Let $N=k^2$. Since $a+b+c=0$ we have $$N=2017+(a^2+ab+b^2)^2=k^2 \iff (k - a^2 - ab -b^2 )(k + a^2 + ab + b^2 ) = 2017$$Since $2017$ is prime $k - a^2 - ab - b^2 =1$ and $k + a^2 + ab + b^2=2017$ from which we get $k=1009$ and $ a^2 + ab + b^2=1008$. We see that $$a^2 + ab + b^2\equiv 0 \mod 18 \implies a=6n, b=6m$$So we have $$m^2+mn+n^2=28$$We see again that $$m^2+mn+n^2\equiv 0 \mod 2 \implies m=2x, n=2y$$Hence, $$x^2+xy+y^2=7$$Now the discriminant of this quadratic must be a perfect square in order integer solutions to exist. $$\Delta= 28-3x^2>0 \implies x^2=1,4,9$$Since $a>0$, $x>0$ as well. Therefore $x=1$ or $x=2$ or $x=3$. Because $y<0$ the possible solutions are $$(a,b)=(12,-36),(24,-36),(36,-24),(36,-12)$$Since $a>0>b>c$ and $a+b+c=0$ we get the only triplet $(a,b,c)=(36,-12,-24)$.

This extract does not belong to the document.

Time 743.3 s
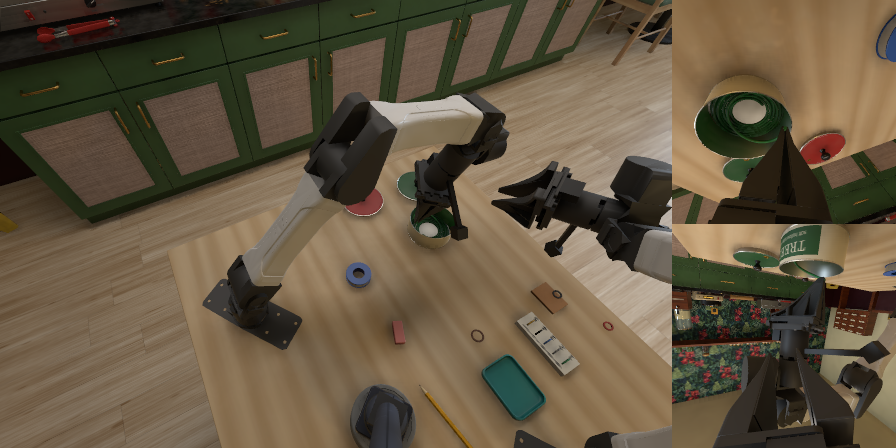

Let $d=-b$ and $e=-c$, so we now have $a=d+e$(*), $N=2017+a^3d-d^3e+e^3a=x^2$ for some integer $x$. Using (*) and doing some algebra, we get $x^2=d^4+e^4+3d^2e^2+2d^3e+2e^3d+2017=(d^2+e^2)^2+2ed(d^2+e^2)+(ed)^2+2017=(d^2+e^2+ed)^2+2017$. Let $s=d^2+e^2+ed>0$. We have $2017=(x+s)(x-s)$, and since $2017$ is a prime, the only pairs $(x,s)$ $(s>0)$ which satisfy the equation are ($\pm 1009,1008)$, which means $s=1008$. Now we have to solve $e^2+d^2+ed=1008$. Let $d=2^md_0$ and $e=2^ne_0$, with $e_0$ and $d_0$ being odd. Right side of the equation ($1008$) is equal to $2^4*63$, so $min(2m,2n)=4$ because if both were bigger than two the left side would be divisible by at least $2^6$, and if one of them was smaller than two then the left side wouldn't be divisible by $2^4$. WLOG we can assume $m=2$. If we divide both sides by $16$ we get $d_0^2+t^2+td_0=63$, with $t=\frac{e}{4}$. We know $d_0$ is odd, so we do casework for $d_0=1$, $3$, $5$ and $7$. Only for $d_0=3$ we get integer solutions-> we get $t=6$, $e=24$, $d=12$, $b=-12$, $c=-24$, $a=36$.